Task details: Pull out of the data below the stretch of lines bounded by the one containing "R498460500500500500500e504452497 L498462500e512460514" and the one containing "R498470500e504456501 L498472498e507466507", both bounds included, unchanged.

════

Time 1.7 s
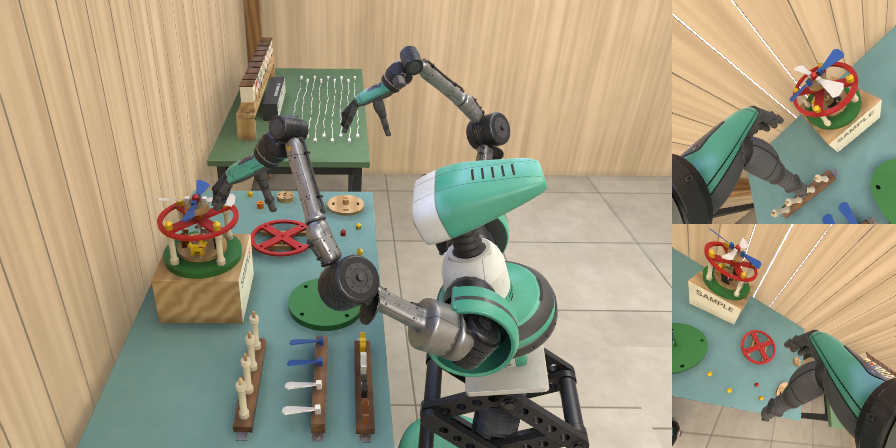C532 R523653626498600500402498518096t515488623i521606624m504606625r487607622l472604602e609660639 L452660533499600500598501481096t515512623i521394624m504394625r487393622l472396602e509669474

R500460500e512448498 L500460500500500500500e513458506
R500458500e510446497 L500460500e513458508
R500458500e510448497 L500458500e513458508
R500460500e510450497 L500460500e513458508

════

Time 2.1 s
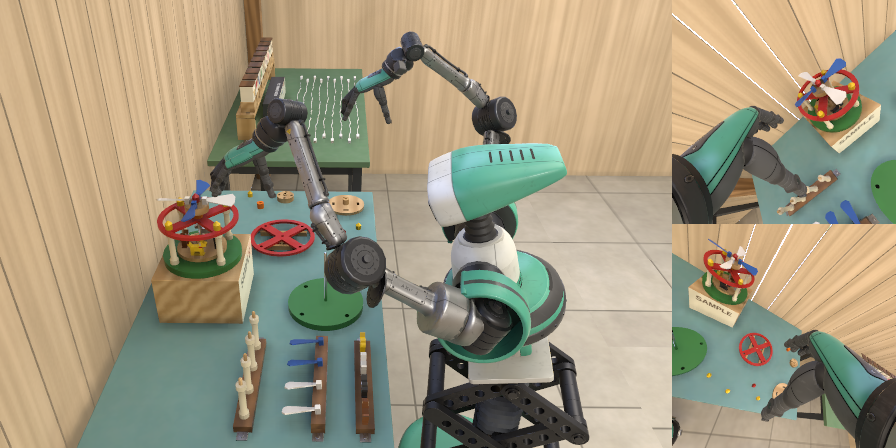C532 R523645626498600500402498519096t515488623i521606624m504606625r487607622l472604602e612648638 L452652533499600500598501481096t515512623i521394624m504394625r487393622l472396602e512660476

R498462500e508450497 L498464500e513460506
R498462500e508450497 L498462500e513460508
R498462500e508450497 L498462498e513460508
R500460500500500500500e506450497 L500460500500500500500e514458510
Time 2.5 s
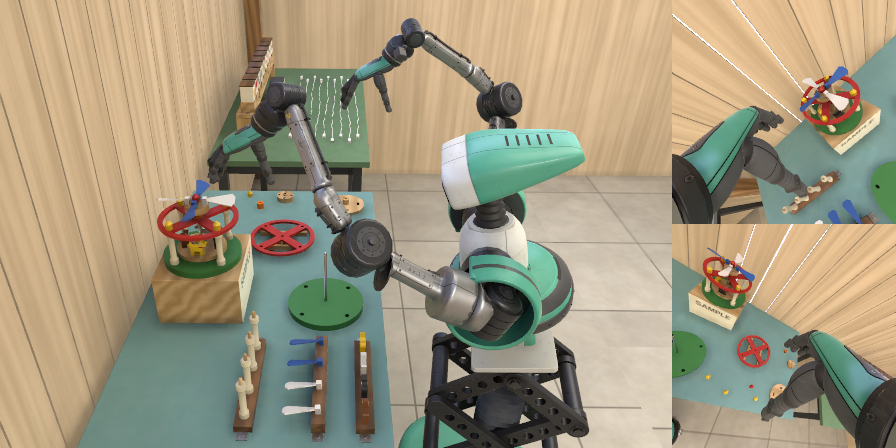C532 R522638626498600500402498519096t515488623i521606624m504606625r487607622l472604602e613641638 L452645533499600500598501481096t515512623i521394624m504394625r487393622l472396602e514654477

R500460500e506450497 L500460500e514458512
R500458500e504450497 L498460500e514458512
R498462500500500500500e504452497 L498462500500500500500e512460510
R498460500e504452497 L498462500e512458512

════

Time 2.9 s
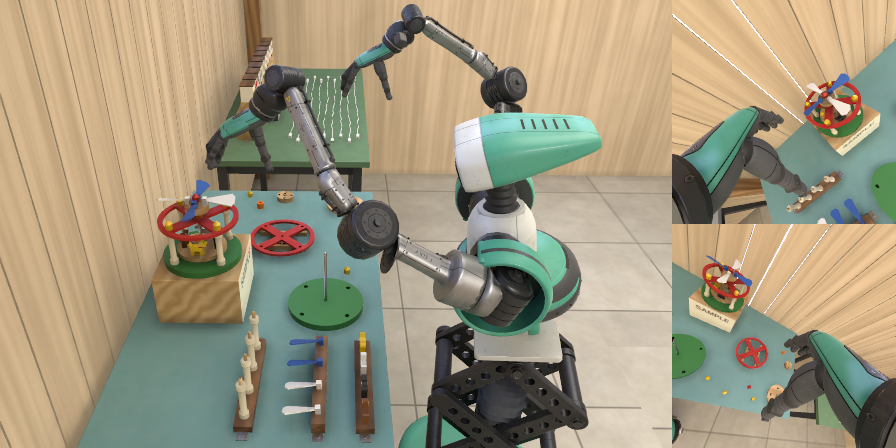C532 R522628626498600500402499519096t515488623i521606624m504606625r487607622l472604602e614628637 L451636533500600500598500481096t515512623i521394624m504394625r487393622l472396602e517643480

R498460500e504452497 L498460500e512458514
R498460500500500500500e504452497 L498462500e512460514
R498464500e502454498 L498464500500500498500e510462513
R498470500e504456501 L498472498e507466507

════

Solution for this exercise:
R498460500500500500500e504452497 L498462500e512460514
R498464500e502454498 L498464500500500498500e510462513
R498470500e504456501 L498472498e507466507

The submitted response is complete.